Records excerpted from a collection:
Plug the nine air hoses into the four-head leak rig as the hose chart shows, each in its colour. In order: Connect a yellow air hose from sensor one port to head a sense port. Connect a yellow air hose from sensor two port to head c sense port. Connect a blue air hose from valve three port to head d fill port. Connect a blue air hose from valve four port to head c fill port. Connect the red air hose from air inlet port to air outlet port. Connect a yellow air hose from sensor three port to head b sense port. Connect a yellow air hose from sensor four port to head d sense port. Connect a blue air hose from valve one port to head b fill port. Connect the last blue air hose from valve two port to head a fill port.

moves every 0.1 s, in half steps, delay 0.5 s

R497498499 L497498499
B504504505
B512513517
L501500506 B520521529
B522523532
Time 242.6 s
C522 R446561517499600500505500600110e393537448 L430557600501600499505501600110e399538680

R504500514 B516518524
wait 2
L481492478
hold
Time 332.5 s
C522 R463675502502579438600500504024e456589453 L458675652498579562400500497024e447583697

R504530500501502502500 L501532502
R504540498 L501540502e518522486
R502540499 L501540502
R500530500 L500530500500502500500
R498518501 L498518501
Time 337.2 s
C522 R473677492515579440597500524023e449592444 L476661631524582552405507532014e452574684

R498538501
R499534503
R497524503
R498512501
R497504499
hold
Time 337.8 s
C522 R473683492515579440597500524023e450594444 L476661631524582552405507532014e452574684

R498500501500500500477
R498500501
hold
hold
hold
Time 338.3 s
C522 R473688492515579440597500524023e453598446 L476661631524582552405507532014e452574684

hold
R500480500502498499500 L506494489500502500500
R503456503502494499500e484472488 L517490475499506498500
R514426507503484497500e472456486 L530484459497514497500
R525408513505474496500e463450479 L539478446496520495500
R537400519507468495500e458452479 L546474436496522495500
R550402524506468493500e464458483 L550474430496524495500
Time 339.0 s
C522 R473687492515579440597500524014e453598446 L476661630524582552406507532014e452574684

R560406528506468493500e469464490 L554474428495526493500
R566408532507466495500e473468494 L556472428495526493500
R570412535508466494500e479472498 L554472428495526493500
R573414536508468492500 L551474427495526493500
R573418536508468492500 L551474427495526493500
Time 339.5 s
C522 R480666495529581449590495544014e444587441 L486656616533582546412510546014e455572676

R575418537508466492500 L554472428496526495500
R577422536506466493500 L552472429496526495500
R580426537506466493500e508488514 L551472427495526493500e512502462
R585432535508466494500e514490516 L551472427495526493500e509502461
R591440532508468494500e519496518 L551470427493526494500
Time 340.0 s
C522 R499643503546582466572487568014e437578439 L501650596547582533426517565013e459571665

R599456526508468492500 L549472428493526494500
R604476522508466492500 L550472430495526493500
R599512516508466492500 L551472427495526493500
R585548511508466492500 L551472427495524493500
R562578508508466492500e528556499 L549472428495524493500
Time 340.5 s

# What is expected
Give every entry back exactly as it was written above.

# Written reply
Plug the nine air hoses into the four-head leak rig as the hose chart shows, each in its colour. In order: Connect a yellow air hose from sensor one port to head a sense port. Connect a yellow air hose from sensor two port to head c sense port. Connect a blue air hose from valve three port to head d fill port. Connect a blue air hose from valve four port to head c fill port. Connect the red air hose from air inlet port to air outlet port. Connect a yellow air hose from sensor three port to head b sense port. Connect a yellow air hose from sensor four port to head d sense port. Connect a blue air hose from valve one port to head b fill port. Connect the last blue air hose from valve two port to head a fill port.

moves every 0.1 s, in half steps, delay 0.5 s

R497498499 L497498499
B504504505
B512513517
L501500506 B520521529
B522523532
Time 242.6 s
C522 R446561517499600500505500600110e393537448 L430557600501600499505501600110e399538680

R504500514 B516518524
wait 2
L481492478
hold
Time 332.5 s
C522 R463675502502579438600500504024e456589453 L458675652498579562400500497024e447583697

R504530500501502502500 L501532502
R504540498 L501540502e518522486
R502540499 L501540502
R500530500 L500530500500502500500
R498518501 L498518501
Time 337.2 s
C522 R473677492515579440597500524023e449592444 L476661631524582552405507532014e452574684

R498538501
R499534503
R497524503
R498512501
R497504499
hold
Time 337.8 s
C522 R473683492515579440597500524023e450594444 L476661631524582552405507532014e452574684

R498500501500500500477
R498500501
hold
hold
hold
Time 338.3 s
C522 R473688492515579440597500524023e453598446 L476661631524582552405507532014e452574684

hold
R500480500502498499500 L506494489500502500500
R503456503502494499500e484472488 L517490475499506498500
R514426507503484497500e472456486 L530484459497514497500
R525408513505474496500e463450479 L539478446496520495500
R537400519507468495500e458452479 L546474436496522495500
R550402524506468493500e464458483 L550474430496524495500
Time 339.0 s
C522 R473687492515579440597500524014e453598446 L476661630524582552406507532014e452574684

R560406528506468493500e469464490 L554474428495526493500
R566408532507466495500e473468494 L556472428495526493500
R570412535508466494500e479472498 L554472428495526493500
R573414536508468492500 L551474427495526493500
R573418536508468492500 L551474427495526493500
Time 339.5 s
C522 R480666495529581449590495544014e444587441 L486656616533582546412510546014e455572676

R575418537508466492500 L554472428496526495500
R577422536506466493500 L552472429496526495500
R580426537506466493500e508488514 L551472427495526493500e512502462
R585432535508466494500e514490516 L551472427495526493500e509502461
R591440532508468494500e519496518 L551470427493526494500
Time 340.0 s
C522 R499643503546582466572487568014e437578439 L501650596547582533426517565013e459571665

R599456526508468492500 L549472428493526494500
R604476522508466492500 L550472430495526493500
R599512516508466492500 L551472427495526493500
R585548511508466492500 L551472427495524493500
R562578508508466492500e528556499 L549472428495524493500
Time 340.5 s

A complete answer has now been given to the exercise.